Want to run a mixed model but don’t know which of your variables to have as fixed effects and which as random effects? Follow my simple guide for deciding if it will be a fixed or random effect below! There will be exceptions, but after all, Biology is the science of exceptions…
geese live in social groups, except if you’re a fox
You have some data (whoop!). Your response is a continuous variable (e.g. body size, number of offspring) or binary (survived or not). You have a bunch of variables that you want to include, some of which are continuous, some are categorical. You are happy with using a general linear model, but perhaps it should be a mixed model. That means that some of the variables are fixed effects, some are random effects. Lets assume you know this, but your statistical knowledge starts petering out here. Which of those variables are fixed effects, and which are random?
Just follow this simple two-step guide:
For each predictor variable:
- Is your variable a) categorical or b) continuous?
If a), proceed to 2. If b) Fixed effect
- Do you want to know a) general effect of the factor on the population b) about specific differences among levels of the factor?
If a), Random effect, if b), Fixed effect
How did we arrive at these decisions?
The first comes from the fact that a random effect uses 1 degree of freedom in a model, but only gives you an estimate of variance accounted for by that effect.
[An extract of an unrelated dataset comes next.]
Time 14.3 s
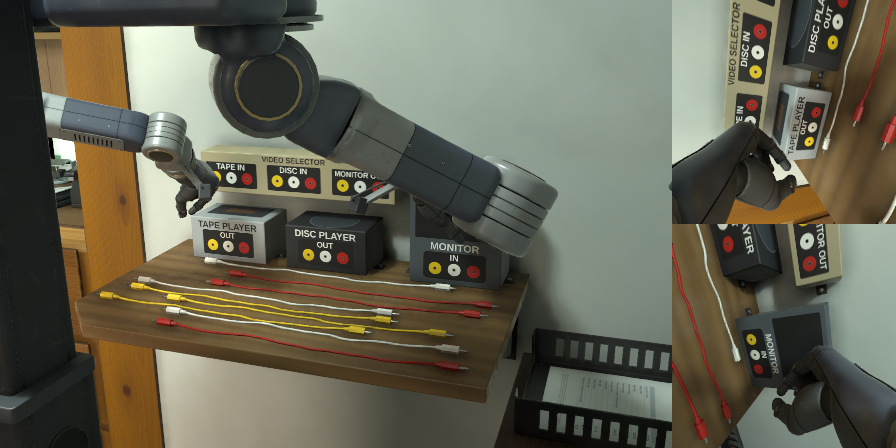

For fcontinuous fixed effects, the model is already estimating the intercept/population mean, so estimating a slope (effect of a continuous variable on another variable) only uses 1 degree of freedom as well. The slope however gives you information on the direction of the relationship as well as the strength. So if you have a continuous variable, it may as well always be a fixed effect1.
For the second, again the fact that a random effect only gives you a measure of variance is key. There is no information about whether being in group A, B or C results in higher or lower values of the response. That can only be got at by having the variable as a fixed effect. If A, B and C are very different from each other you will find a large amount of variance is accounted for by the random effect, but you will still not know which results in high scores and which low scores2.
You use a fixed effect if you wish to know about the levels of the effect, you use a random effect if you only are interested in the effect on the population at large.
Of course there can be exceptions. Lets say you are analysing the effect of height on school childrens’ test scores. You also have the categorical variable of the school a child went to. You know that school will have an effect on the population, so it is necessary to include in the model, probably as a random effect. However, if your categorical variable has few levels (2-4) and you have a large data set (100s of points) and you are not fitting many other variables, then you will have a very large number of degrees of freedom to play with. In which case, you can fit the variable as a fixed effect and gain the information about the different levels i.e. which school leads to better test scores. So although your focus was not which schools give higher scoring children, if you have the degrees of freedom spare you can gain the result for free by fitting school as a fixed rather than random effect. This will then limit your inference to only those schools however. A benefit of random effects is that they assume the categories in the analysis are only a subset of all possible categories in the population (more precisely, a random sample of categories where the effect sizes across all categories in a population follows a normal distribution). So it depends on the question. Do you care about the schools, or the whole population of children?
The answer is probably both. Go get more data.
data collection: like a large pink pavement
- A slight caveat is if you have a continuous variable that represents a relationship between two data points e.g. degree of relatedness, or distance in space, rather than a score on a scale. In this case, you can use this variable as a random effect by creating a variance-covariance matrix of all the pairwise relationships. But this is not the time or place to go into that.
- Actually, R packages such as lme4 and MCMCglmm for mixed modelling will spit out the estimated mean effect for each level of a random effect. So in that way perhaps you can have your cake and eat it. But statistical testing those values will likely be dubious.